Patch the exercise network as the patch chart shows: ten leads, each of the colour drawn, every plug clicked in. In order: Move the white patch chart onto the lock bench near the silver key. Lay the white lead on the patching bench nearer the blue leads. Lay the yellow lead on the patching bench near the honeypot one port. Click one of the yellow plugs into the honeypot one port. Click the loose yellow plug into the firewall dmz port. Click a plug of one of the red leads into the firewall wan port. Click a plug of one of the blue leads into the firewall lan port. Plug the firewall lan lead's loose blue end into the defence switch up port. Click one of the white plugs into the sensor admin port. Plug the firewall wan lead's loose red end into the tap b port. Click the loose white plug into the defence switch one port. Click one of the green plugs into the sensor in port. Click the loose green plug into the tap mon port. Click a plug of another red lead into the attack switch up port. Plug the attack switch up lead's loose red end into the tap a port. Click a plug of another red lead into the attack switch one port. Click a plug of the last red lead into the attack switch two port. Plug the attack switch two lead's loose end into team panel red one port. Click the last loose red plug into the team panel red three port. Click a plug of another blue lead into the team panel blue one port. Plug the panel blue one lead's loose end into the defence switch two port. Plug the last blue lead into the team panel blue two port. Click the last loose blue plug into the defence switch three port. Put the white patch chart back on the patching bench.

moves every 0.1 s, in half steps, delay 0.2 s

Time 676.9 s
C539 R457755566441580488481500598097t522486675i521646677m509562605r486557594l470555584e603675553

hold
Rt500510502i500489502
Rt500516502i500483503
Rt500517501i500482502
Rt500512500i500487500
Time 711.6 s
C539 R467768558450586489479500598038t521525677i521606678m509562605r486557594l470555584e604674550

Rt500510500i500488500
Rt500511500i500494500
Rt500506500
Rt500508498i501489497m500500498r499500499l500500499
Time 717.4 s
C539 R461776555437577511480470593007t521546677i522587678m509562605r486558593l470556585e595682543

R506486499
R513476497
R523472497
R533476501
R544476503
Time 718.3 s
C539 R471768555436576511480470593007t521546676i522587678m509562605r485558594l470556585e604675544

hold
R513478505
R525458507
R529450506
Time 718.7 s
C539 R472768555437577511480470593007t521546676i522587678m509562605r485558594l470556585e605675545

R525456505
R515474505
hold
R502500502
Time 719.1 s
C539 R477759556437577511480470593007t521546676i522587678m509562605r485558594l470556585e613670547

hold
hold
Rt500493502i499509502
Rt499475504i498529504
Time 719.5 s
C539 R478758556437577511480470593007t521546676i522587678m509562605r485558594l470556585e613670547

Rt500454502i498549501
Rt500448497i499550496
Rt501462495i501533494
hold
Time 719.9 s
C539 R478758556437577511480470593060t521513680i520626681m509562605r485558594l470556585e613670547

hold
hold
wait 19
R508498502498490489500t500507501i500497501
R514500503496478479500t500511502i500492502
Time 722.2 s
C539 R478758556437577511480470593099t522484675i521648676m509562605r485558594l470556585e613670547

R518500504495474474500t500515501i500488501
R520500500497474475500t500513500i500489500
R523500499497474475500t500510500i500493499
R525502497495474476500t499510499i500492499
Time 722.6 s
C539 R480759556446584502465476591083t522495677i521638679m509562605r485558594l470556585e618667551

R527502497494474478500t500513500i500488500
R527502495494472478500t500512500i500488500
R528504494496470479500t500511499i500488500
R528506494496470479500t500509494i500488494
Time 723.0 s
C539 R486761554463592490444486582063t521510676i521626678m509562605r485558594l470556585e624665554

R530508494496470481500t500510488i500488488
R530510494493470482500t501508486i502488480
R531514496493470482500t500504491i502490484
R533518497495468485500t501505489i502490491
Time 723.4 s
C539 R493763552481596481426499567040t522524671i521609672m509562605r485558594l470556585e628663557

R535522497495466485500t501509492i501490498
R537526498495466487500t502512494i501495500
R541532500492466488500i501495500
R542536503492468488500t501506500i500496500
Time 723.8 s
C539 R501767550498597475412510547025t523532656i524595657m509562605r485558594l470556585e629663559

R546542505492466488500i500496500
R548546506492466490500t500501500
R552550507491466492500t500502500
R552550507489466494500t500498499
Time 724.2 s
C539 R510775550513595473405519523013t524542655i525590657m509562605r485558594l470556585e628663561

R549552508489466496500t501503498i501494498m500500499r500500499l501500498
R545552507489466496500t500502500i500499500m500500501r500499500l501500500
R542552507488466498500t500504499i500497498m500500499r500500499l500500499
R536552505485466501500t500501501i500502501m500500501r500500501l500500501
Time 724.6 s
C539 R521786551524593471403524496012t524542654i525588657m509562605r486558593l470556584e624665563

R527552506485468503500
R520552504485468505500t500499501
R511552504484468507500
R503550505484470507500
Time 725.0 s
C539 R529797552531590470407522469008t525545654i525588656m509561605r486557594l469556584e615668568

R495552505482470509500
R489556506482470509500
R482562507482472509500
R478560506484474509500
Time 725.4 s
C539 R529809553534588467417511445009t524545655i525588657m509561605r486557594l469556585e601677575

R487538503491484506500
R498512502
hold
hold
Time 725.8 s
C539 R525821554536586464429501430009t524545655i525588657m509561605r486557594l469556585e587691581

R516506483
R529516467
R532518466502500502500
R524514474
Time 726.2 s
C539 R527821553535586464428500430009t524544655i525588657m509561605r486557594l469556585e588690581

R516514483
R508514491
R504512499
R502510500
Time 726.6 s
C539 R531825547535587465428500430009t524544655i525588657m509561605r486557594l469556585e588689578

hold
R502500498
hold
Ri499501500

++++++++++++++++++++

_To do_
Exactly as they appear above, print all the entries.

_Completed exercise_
Patch the exercise network as the patch chart shows: ten leads, each of the colour drawn, every plug clicked in. In order: Move the white patch chart onto the lock bench near the silver key. Lay the white lead on the patching bench nearer the blue leads. Lay the yellow lead on the patching bench near the honeypot one port. Click one of the yellow plugs into the honeypot one port. Click the loose yellow plug into the firewall dmz port. Click a plug of one of the red leads into the firewall wan port. Click a plug of one of the blue leads into the firewall lan port. Plug the firewall lan lead's loose blue end into the defence switch up port. Click one of the white plugs into the sensor admin port. Plug the firewall wan lead's loose red end into the tap b port. Click the loose white plug into the defence switch one port. Click one of the green plugs into the sensor in port. Click the loose green plug into the tap mon port. Click a plug of another red lead into the attack switch up port. Plug the attack switch up lead's loose red end into the tap a port. Click a plug of another red lead into the attack switch one port. Click a plug of the last red lead into the attack switch two port. Plug the attack switch two lead's loose end into team panel red one port. Click the last loose red plug into the team panel red three port. Click a plug of another blue lead into the team panel blue one port. Plug the panel blue one lead's loose end into the defence switch two port. Plug the last blue lead into the team panel blue two port. Click the last loose blue plug into the defence switch three port. Put the white patch chart back on the patching bench.

moves every 0.1 s, in half steps, delay 0.2 s

Time 676.9 s
C539 R457755566441580488481500598097t522486675i521646677m509562605r486557594l470555584e603675553

hold
Rt500510502i500489502
Rt500516502i500483503
Rt500517501i500482502
Rt500512500i500487500
Time 711.6 s
C539 R467768558450586489479500598038t521525677i521606678m509562605r486557594l470555584e604674550

Rt500510500i500488500
Rt500511500i500494500
Rt500506500
Rt500508498i501489497m500500498r499500499l500500499
Time 717.4 s
C539 R461776555437577511480470593007t521546677i522587678m509562605r486558593l470556585e595682543

R506486499
R513476497
R523472497
R533476501
R544476503
Time 718.3 s
C539 R471768555436576511480470593007t521546676i522587678m509562605r485558594l470556585e604675544

hold
R513478505
R525458507
R529450506
Time 718.7 s
C539 R472768555437577511480470593007t521546676i522587678m509562605r485558594l470556585e605675545

R525456505
R515474505
hold
R502500502
Time 719.1 s
C539 R477759556437577511480470593007t521546676i522587678m509562605r485558594l470556585e613670547

hold
hold
Rt500493502i499509502
Rt499475504i498529504
Time 719.5 s
C539 R478758556437577511480470593007t521546676i522587678m509562605r485558594l470556585e613670547

Rt500454502i498549501
Rt500448497i499550496
Rt501462495i501533494
hold
Time 719.9 s
C539 R478758556437577511480470593060t521513680i520626681m509562605r485558594l470556585e613670547

hold
hold
wait 19
R508498502498490489500t500507501i500497501
R514500503496478479500t500511502i500492502
Time 722.2 s
C539 R478758556437577511480470593099t522484675i521648676m509562605r485558594l470556585e613670547

R518500504495474474500t500515501i500488501
R520500500497474475500t500513500i500489500
R523500499497474475500t500510500i500493499
R525502497495474476500t499510499i500492499
Time 722.6 s
C539 R480759556446584502465476591083t522495677i521638679m509562605r485558594l470556585e618667551

R527502497494474478500t500513500i500488500
R527502495494472478500t500512500i500488500
R528504494496470479500t500511499i500488500
R528506494496470479500t500509494i500488494
Time 723.0 s
C539 R486761554463592490444486582063t521510676i521626678m509562605r485558594l470556585e624665554

R530508494496470481500t500510488i500488488
R530510494493470482500t501508486i502488480
R531514496493470482500t500504491i502490484
R533518497495468485500t501505489i502490491
Time 723.4 s
C539 R493763552481596481426499567040t522524671i521609672m509562605r485558594l470556585e628663557

R535522497495466485500t501509492i501490498
R537526498495466487500t502512494i501495500
R541532500492466488500i501495500
R542536503492468488500t501506500i500496500
Time 723.8 s
C539 R501767550498597475412510547025t523532656i524595657m509562605r485558594l470556585e629663559

R546542505492466488500i500496500
R548546506492466490500t500501500
R552550507491466492500t500502500
R552550507489466494500t500498499
Time 724.2 s
C539 R510775550513595473405519523013t524542655i525590657m509562605r485558594l470556585e628663561

R549552508489466496500t501503498i501494498m500500499r500500499l501500498
R545552507489466496500t500502500i500499500m500500501r500499500l501500500
R542552507488466498500t500504499i500497498m500500499r500500499l500500499
R536552505485466501500t500501501i500502501m500500501r500500501l500500501
Time 724.6 s
C539 R521786551524593471403524496012t524542654i525588657m509562605r486558593l470556584e624665563

R527552506485468503500
R520552504485468505500t500499501
R511552504484468507500
R503550505484470507500
Time 725.0 s
C539 R529797552531590470407522469008t525545654i525588656m509561605r486557594l469556584e615668568

R495552505482470509500
R489556506482470509500
R482562507482472509500
R478560506484474509500
Time 725.4 s
C539 R529809553534588467417511445009t524545655i525588657m509561605r486557594l469556585e601677575

R487538503491484506500
R498512502
hold
hold
Time 725.8 s
C539 R525821554536586464429501430009t524545655i525588657m509561605r486557594l469556585e587691581

R516506483
R529516467
R532518466502500502500
R524514474
Time 726.2 s
C539 R527821553535586464428500430009t524544655i525588657m509561605r486557594l469556585e588690581

R516514483
R508514491
R504512499
R502510500
Time 726.6 s
C539 R531825547535587465428500430009t524544655i525588657m509561605r486557594l469556585e588689578

hold
R502500498
hold
Ri499501500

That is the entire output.